Asay planted three trees in a single pot, one larger and two young shoots, one of which came from a seed from the same mother as the large tree and the other from another region. Months later, there were more underground connections between the big one and his brother, to whom he transferred more nutrients than between the big one and the stranger. And what about those that are already just a patchy trunk without branches or leaves to make photosynthesis, and yet they are still alive? "We discovered that, in some cases, a neighbouring tree was passing nutrients and carbon to them. The forest takes care of its elders," says Asay.


Listening to these experts, could it be said that there are similarities between plant life and the emotional life of people?
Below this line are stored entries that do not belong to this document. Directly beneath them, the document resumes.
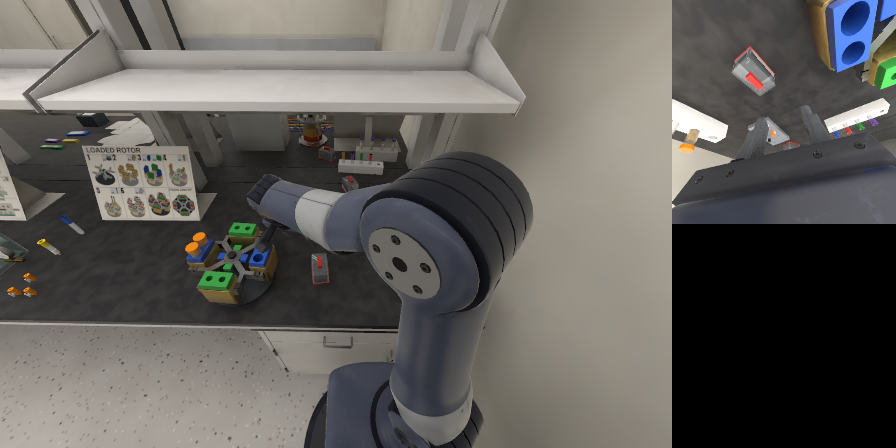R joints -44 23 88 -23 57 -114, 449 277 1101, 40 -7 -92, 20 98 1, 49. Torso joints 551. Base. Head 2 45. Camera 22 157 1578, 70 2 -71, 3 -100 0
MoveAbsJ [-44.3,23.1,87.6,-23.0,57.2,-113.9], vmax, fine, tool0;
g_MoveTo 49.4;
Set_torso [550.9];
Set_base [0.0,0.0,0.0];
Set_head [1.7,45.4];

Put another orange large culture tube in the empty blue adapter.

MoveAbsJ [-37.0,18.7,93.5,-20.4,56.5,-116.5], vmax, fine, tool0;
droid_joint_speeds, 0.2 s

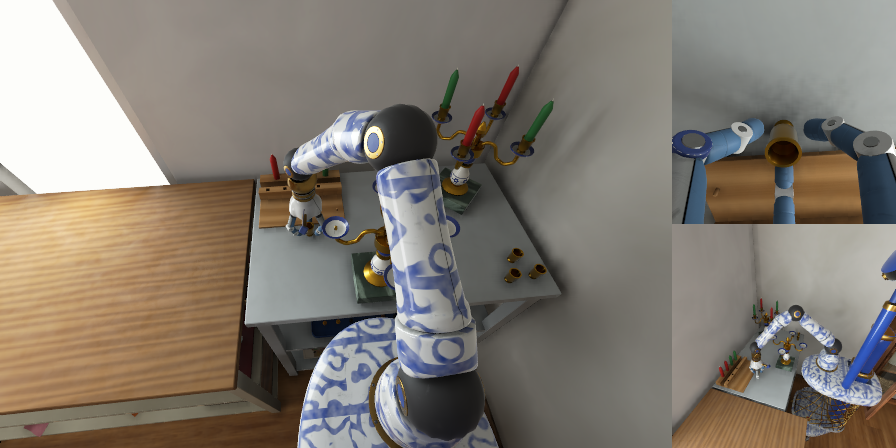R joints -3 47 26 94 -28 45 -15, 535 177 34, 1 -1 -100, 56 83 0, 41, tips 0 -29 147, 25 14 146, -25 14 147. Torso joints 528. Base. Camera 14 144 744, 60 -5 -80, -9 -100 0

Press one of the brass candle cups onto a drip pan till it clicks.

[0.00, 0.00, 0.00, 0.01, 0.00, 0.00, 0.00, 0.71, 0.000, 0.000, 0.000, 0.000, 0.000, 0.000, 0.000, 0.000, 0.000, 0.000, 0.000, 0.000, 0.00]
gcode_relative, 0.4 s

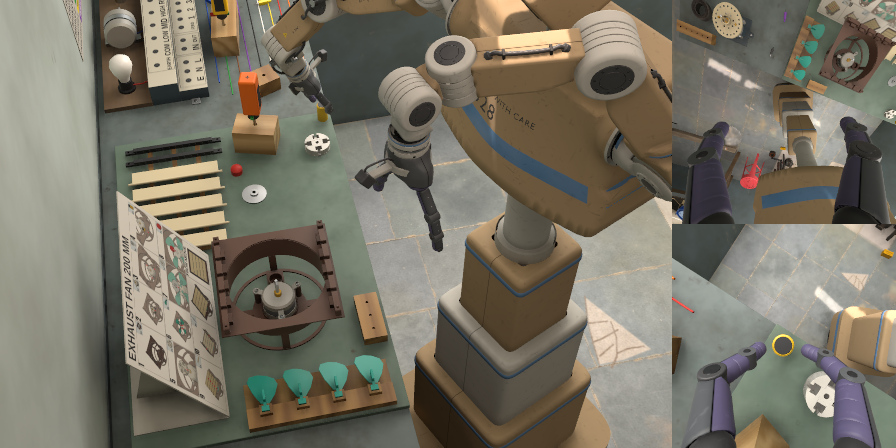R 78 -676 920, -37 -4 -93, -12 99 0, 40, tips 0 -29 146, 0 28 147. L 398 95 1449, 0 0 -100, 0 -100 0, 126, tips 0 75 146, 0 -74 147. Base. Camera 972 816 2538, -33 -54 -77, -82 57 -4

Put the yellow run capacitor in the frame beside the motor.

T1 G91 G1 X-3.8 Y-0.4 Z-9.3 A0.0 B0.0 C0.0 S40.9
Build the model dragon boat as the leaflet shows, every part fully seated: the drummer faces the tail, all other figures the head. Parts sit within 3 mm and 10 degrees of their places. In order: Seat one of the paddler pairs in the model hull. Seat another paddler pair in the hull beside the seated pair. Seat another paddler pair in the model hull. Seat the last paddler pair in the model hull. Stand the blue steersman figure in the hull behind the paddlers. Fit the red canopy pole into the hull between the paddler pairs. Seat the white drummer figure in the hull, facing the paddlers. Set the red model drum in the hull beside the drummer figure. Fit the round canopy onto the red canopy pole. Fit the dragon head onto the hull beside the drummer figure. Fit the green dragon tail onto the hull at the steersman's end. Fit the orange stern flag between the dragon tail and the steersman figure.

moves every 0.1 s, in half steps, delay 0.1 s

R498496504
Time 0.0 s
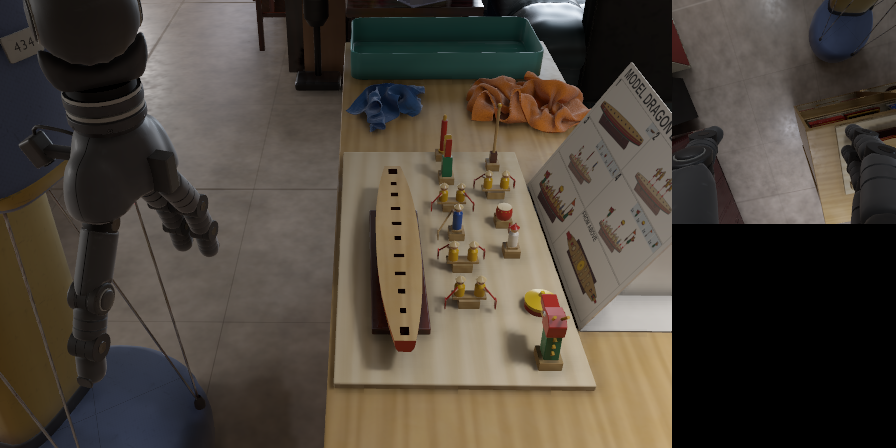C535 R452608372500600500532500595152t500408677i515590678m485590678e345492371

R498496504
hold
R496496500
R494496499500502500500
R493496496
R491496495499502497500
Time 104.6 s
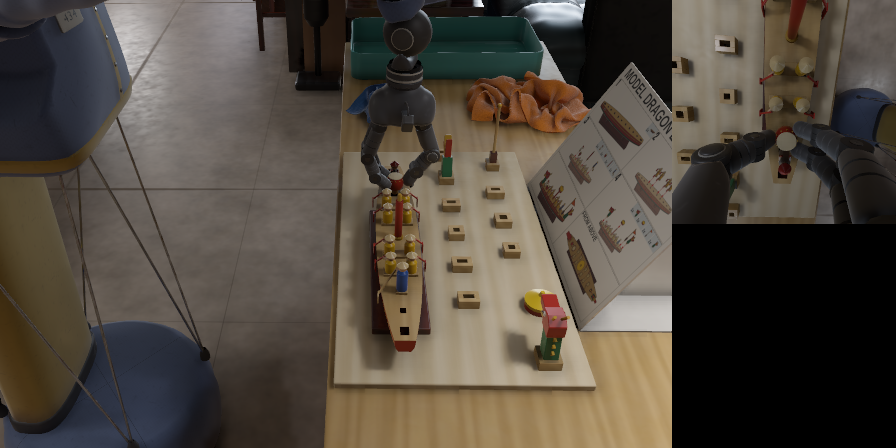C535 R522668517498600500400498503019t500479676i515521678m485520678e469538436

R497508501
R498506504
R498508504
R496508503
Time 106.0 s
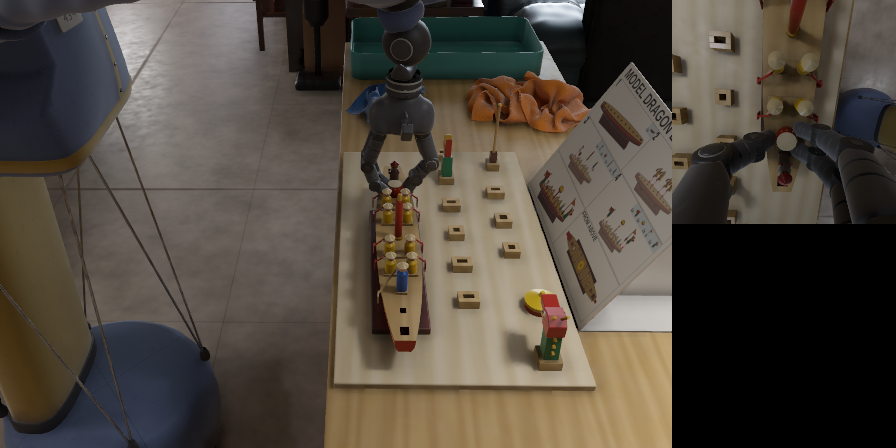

It seems like an exaggerated metaphor, but to some extent, yes: "There is a friendship between trees. It does not happen often, because they cannot choose beside whom they grow. Perhaps it happens to one in fifty. Look at these two, their roots are firmly intertwined, their branches do not overlap, so as not to take away the light," says Wohlleben in the documentary Intelligent Trees as he shows the camera two beautiful cedars. "If one dies, the one that is left suffers, gets sick and dies soon after.

The green friendship

Simard smiles when asked about green friendship: "In ecology, we call it interaction, although it's a rather clinical term. Plants collaborate, help each other, maintain mutualistic relationships. It's a question of language. In human terms, we would call that phenomenon friendship," he reflects. In any case, the idea of the forest as a family of trees changes our perception and our way of treating them, according to Simard.


Among her research projects is investigating how to strengthen forests to deal with climate change. In an article published in 2018 in the New Phytologist magazine, he highlights the importance of so-called host receptivity, that is, the ability of a tree species to associate with a large number of mycorrhizal fungi species. According to Marañón, "the most promiscuous trees had the highest rate of northward expansion after the last glaciation.


Simard continues to search for ways of collaboration between humans and trees from which we both benefit. He has found a new dimension to the word ecosystem and has taught us that, in its own way, the forest has a huge brain that functions underground. For his part, Wohlleben calls attention to the problem of uncontrolled logging. In his opinion, the alternative is to make friendly management of the forest, which allows the trees to satisfy their social needs and pass on "their knowledge to the next generation. At least some should be allowed to age with dignity and die a natural death.